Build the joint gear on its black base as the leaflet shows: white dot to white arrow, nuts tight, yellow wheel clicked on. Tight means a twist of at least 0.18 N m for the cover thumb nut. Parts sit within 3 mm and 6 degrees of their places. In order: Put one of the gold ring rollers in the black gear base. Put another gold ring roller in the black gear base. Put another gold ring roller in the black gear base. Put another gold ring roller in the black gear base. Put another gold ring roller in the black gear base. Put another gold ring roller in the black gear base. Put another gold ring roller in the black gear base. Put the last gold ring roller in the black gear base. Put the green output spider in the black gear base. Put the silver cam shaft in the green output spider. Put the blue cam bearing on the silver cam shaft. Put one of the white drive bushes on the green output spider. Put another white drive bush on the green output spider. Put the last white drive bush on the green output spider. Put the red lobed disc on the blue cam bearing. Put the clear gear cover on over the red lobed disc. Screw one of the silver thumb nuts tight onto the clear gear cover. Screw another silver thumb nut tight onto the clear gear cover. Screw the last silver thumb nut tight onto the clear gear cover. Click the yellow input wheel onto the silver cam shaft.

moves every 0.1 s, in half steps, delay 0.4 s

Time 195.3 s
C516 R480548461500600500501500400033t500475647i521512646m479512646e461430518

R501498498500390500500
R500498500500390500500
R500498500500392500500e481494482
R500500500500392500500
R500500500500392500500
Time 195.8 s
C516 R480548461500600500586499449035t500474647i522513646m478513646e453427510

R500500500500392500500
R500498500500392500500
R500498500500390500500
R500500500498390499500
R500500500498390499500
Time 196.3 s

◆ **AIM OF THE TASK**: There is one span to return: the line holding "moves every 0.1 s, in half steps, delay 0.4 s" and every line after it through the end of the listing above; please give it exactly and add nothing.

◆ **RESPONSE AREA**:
moves every 0.1 s, in half steps, delay 0.4 s

Time 195.3 s
C516 R480548461500600500501500400033t500475647i521512646m479512646e461430518

R501498498500390500500
R500498500500390500500
R500498500500392500500e481494482
R500500500500392500500
R500500500500392500500
Time 195.8 s
C516 R480548461500600500586499449035t500474647i522513646m478513646e453427510

R500500500500392500500
R500498500500392500500
R500498500500390500500
R500500500498390499500
R500500500498390499500
Time 196.3 s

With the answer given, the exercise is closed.